No Mato Grosso, agronegócio substitui floresta por pasto
Da Folha de S. Paulo
Cinquenta quilômetros de destruição separam as cidades de Alta Floresta e Paranaíta, no extremo norte de Mato Grosso. O caminho por terra entre os dois municípios -listados entre os 36 mais devastados da Amazônia- em nada lembra a imagem de natureza imponente em geral associada à região.
Às margens da rodovia MT-206, e até onde a vista alcança, predominam as pastagens, o gado e os restos queimados do que um dia já foi a floresta.
Uma medida provisória de 2001 obriga as propriedades a preservar 80% de sua reserva legal -antes dessa data, a obrigação era de 50%. “Nenhuma propriedade nessa rodovia manteve a reserva legal”, diz o chefe-substituto do Ibama em Alta Floresta (830 km de Cuiabá), Cláudio Cazal.
A destruição também avança com o apoio do dinheiro estatal: no caminho, três grandes fazendas de gado exibiam placas de financiamento do Banco do Brasil, por meio do FCO (Fundo Constitucional do Centro-Oeste). Além de extensas áreas desmatadas, duas delas haviam represado locais de preservação permanente, como beiras de córregos e até mesmo áreas de nascentes.
Na opinião de Cazal, o financiamento de atividades econômicas incompatíveis com a preservação da floresta é reflexo de uma contradição do governo federal. “O governo que fala em preservar é o mesmo que apóia e dá dinheiro para atividades que não podem coexistir com a floresta, como a pecuária extensiva”, afirma. “O que vemos entre Alta Floresta e Paranaíta é que não há critério ambiental algum para a concessão desses financiamentos. No final, o governo financia o desmatamento.”

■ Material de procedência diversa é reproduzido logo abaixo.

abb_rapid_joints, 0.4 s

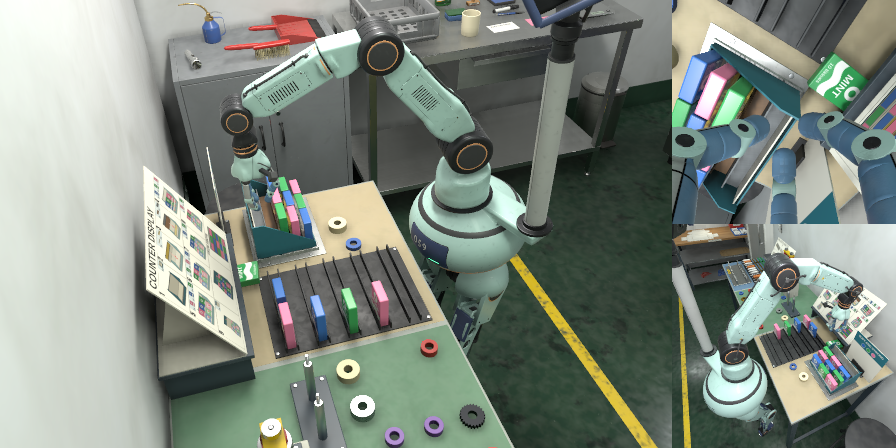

Em 2006, o Instituto de Defesa Agropecuária de Mato Grosso contou mais de 1 milhão de cabeças de gado em 4.600 propriedades rurais dos dois municípios. Mas a pecuária não é a única atividade a avançar sobre a mata. A exploração madeireira, mesmo em decadência, continua a abrir novas frentes de exploração.
No sentido Alta Floresta-Paranaíta, um caminhão transportava na tarde de anteontem três toras de grande porte. O peso era tamanho que o veículo seguia adiante com dificuldade.
Era apenas o primeiro sinal do que seria encontrado no chamado “setor madeireiro” de Paranaíta: centenas de toras de todos os tamanhos, blocos de madeira serrada e montes de pó de serra a se elevar a até dez metros de altura. Caminhões eram carregados com a madeira beneficiada, enquanto outros esperavam a vez.
Em junho do ano passado, uma operação do Ibama lacrou três das maiores madeireiras da cidade. As autorizações de desmate não correspondiam à quantidade de madeira estocada nos pátios.